Gerson, A. R., Smart, R. St. C., Li, J., Kawashima, N., Weedon, D., Triffett, B and Bradshaw, D. (2012) Diagnosis of the surface chemical influences on flotation performance: Copper sulfides and molybdenite. International Journal of Mineral Processing, 106-109 16-30. doi:10.1016/j.minpro.2012.01.004

Author Gerson, A. R.
Smart, R. St. C.
Li, J.
Kawashima, N.
Weedon, D.
Triffett, B
Bradshaw, D.
Title Diagnosis of the surface chemical influences on flotation performance: Copper sulfides and molybdenite
Journal name International Journal of Mineral Processing   Check publisher's open access policy
ISSN 0301-7516
Publication date 2012-05-20
Sub-type Article (original research)
DOI 10.1016/j.minpro.2012.01.004
Volume 106-109
Start page 16
End page 30
Total pages 15
Place of publication Amsterdam, Netherlands
Publisher Elsevier
Collection year 2013
Language eng
Formatted abstract
It has been proposed that blending of the Kennecott Utah Copper Corporation (KUCC) Bingham Canyon poorly-floating limestone skarn (LSN) ore with the monzonite ore (MZ), which in isolation floats well, results in a ‘poisoning’ effect on chalcopyrite, bornite and molybdenite flotation recovery. This proposition has been examined via a combined study of mineralogy, liberation, solution, surface and SEM analyses of batch flotation samples.
Cu grade versus recovery for the blended ore (70% MZ: 30% LSN) was close to that predicted by pro-rata flotation of the separate fractions and hence flotation poisoning of the MZ copper containing minerals is not occurring. In contrast recovery and grade of molybdenite, which is only present in significant quantities in the MZ ore, was significantly reduced as compared to pro-rata prediction, indicative of a poisoning effect on flotation performance.
Although pre- and post-conditioning and tailings water samples were super-saturated with respect to a range of Mg and Ca-containing species similar supersaturation trends were observed regardless of the ore or blend used. Hence, precipitation of hydrophilic species onto mineral surfaces cannot be used to explain the differences in flotation phenomena observed.

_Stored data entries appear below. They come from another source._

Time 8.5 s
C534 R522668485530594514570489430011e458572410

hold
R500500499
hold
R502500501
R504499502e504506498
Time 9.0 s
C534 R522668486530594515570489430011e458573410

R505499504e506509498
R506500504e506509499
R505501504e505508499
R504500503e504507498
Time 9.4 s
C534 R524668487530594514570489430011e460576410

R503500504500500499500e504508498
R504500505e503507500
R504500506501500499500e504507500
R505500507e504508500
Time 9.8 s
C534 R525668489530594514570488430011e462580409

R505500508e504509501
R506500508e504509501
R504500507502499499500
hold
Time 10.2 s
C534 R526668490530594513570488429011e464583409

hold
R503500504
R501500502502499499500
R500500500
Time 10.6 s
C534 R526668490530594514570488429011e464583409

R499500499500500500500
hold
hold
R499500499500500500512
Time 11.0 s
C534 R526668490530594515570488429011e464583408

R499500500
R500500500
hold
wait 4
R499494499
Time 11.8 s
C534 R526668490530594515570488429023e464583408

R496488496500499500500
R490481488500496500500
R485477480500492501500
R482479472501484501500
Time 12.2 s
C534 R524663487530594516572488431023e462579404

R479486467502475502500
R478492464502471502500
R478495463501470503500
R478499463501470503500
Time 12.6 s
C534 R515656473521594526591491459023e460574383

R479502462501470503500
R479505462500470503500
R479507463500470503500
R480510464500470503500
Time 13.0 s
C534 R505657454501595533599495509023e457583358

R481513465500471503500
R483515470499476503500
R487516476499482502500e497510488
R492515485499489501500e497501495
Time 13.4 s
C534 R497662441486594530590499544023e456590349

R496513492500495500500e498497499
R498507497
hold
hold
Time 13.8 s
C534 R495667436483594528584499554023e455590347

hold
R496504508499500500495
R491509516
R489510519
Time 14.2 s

Similar surface contamination of chalcopyrite, bornite and molybdenite in both the LSN and blended ore concentrates was observed, whereas the surfaces of molybdenite in the MZ concentrates were relatively clean. The principal surface contamination of the concentrates for the blended ore, which increased in severity between the 1st and 4th concentrates, was from Ca and Fe hydroxides, phosphates and Ca and Mg aluminosilicate gangue. This is in agreement with the observed mineralogy with the LSN ore containing considerably greater proportions of the Mg-containing minerals pyroxene, amphibole and talc, and the Ca-containing minerals, calcite and andradite than the MZ ore.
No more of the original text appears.